Os professores foram chamados para se apresentar aos pais. Algo bastante incomum para nós ocorreu na forma como eles se apresentavam. No entanto para eles parecia ser corriqueiro falar assim: a maioria deles, ao dizer o que faziam na escola (se coordenavam ou lecionavam e o que lecionavam) se apresentava dizendo: meu nome é fulano e ―meu negócio‖ aqui é professor de matemática nas turmas de primeiro ano; ―meu negócio‖ aqui é professor de português nas turmas... Tudo aqui parece ser um negócio. Me inquieta saber como os professores foram levados a terem esta linguagem que não era/é comum. Um dos coordenadores se apresentou dizendo seu nome e que seu ―negócio‖ na escola era a base comum, o que faz com que ele seja o responsável pelos vestibulares e Exame Nacional do Ensino Médio (ENEM). (DIÁRIO DE CAMPO, 18.02.2016)

Na hora foi inevitável! Perguntamo-nos: o que é isso? Como assim ―meu negócio‖? Pareceu, à primeira ―ouvida‖, uma gíria, uma brincadeira. Mas não. Era apenas nosso estranhamento frente ao vocabulário corriqueiro da escola, que produzira um deslocamento ou tentava de resistir àquilo que era tão excêntrico. No decorrer da reunião fomos entendendo que os professores eram uma espécie de empreendedores de um negócio educacional, e que, para nós, em uma análise imediata, sentida no momento, parecia ser o aluno o real produto final, e não a aula ou o currículo. Após o termino da reunião fomos conversar com o diretor, de maneia um tanto quanto informal. Foi então que indagamos acerca desse modo de falar do fazer pedagógico da escola: ―esse jeito de falar a gente herdou da TESE, todos os professores tinham que tratar as aulas como um negócio mesmo, que tinha um produto e tinha que dá resultado, e falar delas como um negócio era uma forma de não perder isso de vista e se apropriar disso‖ (DIRETOR DA ESCOLA, 18.02.2016).

Cada professor, um negócio. Cada um com metas específicas e bem traçadas. Cada um trazendo para si a responsabilidade de gerir, criar, planejar, inovar, cuidar de sua própria conduta. Ficamos imaginando: como isso se dá na prática cotidiana? Como os alunos são

trazidos para este universo? Como eles sentem, se permitem em meio as capturas? Será que resistem?

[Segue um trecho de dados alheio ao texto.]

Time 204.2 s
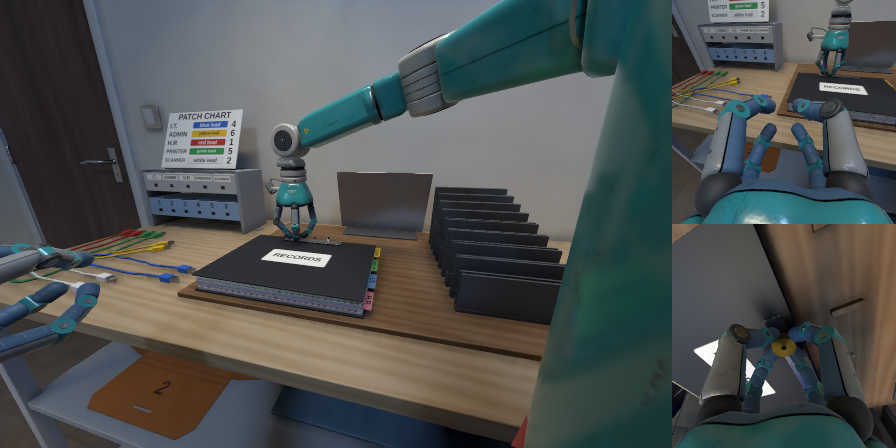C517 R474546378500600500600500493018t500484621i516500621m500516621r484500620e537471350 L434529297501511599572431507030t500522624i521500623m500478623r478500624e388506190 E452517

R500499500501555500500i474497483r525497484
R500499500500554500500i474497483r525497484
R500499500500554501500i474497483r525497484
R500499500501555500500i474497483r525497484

Hoje, mais de três anos depois, acompanhando os processos corriqueiros da escola, percebemos que essa linguagem não é mais usual, mas as práticas, as vivências, o espírito, as posturas, as formas de se relacionar com o currículo, com o tempo pedagógico e com os alunos, continuam como antes, como um negócio.

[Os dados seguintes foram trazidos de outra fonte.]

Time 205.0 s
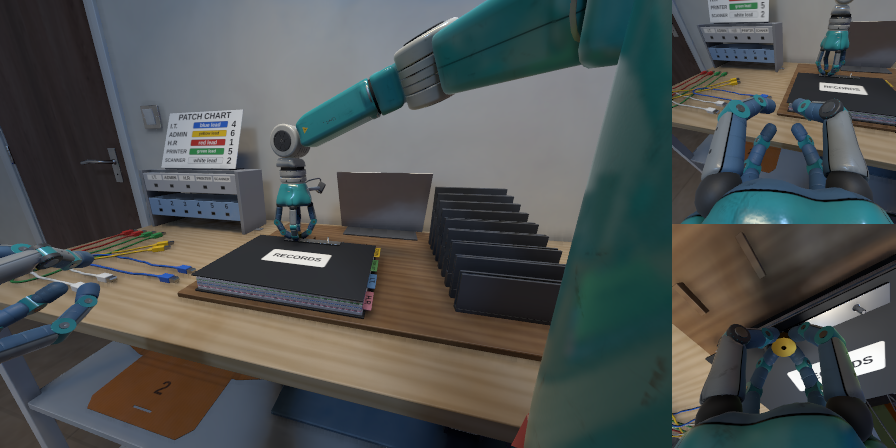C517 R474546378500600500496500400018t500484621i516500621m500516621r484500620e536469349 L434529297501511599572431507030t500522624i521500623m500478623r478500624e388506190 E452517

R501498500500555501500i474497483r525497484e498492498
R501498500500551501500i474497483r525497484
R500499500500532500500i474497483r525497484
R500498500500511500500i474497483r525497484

Aos poucos nos fomos dando conta que isso, nada mais era, do que o jogo do empresariamento da sociedade, mencionado por Foucault (2008a), que estende para o tecido social, materializado nas instituições que não a empresa (dentre elas podemos destacar as escolas, universidades e a polícia), ―regras próprias e características do funcionamento da empresa: estímulo à concorrência, sistemas de premiação, processos de vigilância entre pares etc.‖ (BENEVIDES, 2017, p. 5).

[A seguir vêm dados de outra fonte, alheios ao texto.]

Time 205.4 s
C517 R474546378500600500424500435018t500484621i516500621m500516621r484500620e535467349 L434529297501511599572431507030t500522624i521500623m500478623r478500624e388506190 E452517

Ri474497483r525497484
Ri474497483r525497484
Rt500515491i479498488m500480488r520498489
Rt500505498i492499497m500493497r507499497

Os movimentos criados pelo novo modelo capitalista parecem seduzir e gerar um anseio por novos valores educacionais, fincados na promessa de que assim, a educação terá um sentido prático e que os alunos terão novo gosto por este lugar que é a escola. No entanto, isso pela busca de uma vinculação da educação a um

―economismo‖ aparentemente simplista cujo axioma principal é que as instituições, em geral, e as escolas, em particular, só têm sentido dentro do serviço que elas devem prestar às empresas e à economia. O ―homem flexível‖ e o ―trabalhador autônomo‖ constituem, assim, as referências do novo ideal pedagógico (LAVAL, 2004, p. 3)

Passando, assim, a operar com engenharias de produção e fomento do que Foucault (2008) chamou de homo oeconomicus que ―é o homem governável porque é o homem cognoscível, e é o homem cognoscível porque é o homem governável‖ (BENEVIDES; CARVALHO, 2015, p. 365).